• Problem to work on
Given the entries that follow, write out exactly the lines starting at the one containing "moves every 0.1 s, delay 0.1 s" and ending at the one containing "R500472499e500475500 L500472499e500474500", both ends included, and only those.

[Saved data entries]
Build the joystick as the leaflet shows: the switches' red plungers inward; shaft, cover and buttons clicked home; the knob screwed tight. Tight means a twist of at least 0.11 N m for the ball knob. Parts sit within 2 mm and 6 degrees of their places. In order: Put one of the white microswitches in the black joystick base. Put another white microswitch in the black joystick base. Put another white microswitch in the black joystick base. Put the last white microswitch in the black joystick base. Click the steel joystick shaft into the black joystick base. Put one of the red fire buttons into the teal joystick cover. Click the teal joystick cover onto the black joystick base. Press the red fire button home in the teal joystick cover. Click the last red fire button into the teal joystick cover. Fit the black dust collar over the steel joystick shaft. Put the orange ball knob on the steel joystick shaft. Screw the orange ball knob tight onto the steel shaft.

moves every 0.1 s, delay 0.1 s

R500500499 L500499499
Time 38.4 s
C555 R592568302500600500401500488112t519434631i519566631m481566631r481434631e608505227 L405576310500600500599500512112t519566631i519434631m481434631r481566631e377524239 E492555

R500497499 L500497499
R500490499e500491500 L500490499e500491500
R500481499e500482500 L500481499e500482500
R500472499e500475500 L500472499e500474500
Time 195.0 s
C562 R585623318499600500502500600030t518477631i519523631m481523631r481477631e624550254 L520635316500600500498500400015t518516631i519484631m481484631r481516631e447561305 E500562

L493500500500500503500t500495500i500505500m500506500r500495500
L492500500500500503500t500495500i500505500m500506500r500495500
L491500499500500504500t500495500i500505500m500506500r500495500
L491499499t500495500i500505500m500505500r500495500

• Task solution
moves every 0.1 s, delay 0.1 s

R500500499 L500499499
Time 38.4 s
C555 R592568302500600500401500488112t519434631i519566631m481566631r481434631e608505227 L405576310500600500599500512112t519566631i519434631m481434631r481566631e377524239 E492555

R500497499 L500497499
R500490499e500491500 L500490499e500491500
R500481499e500482500 L500481499e500482500
R500472499e500475500 L500472499e500474500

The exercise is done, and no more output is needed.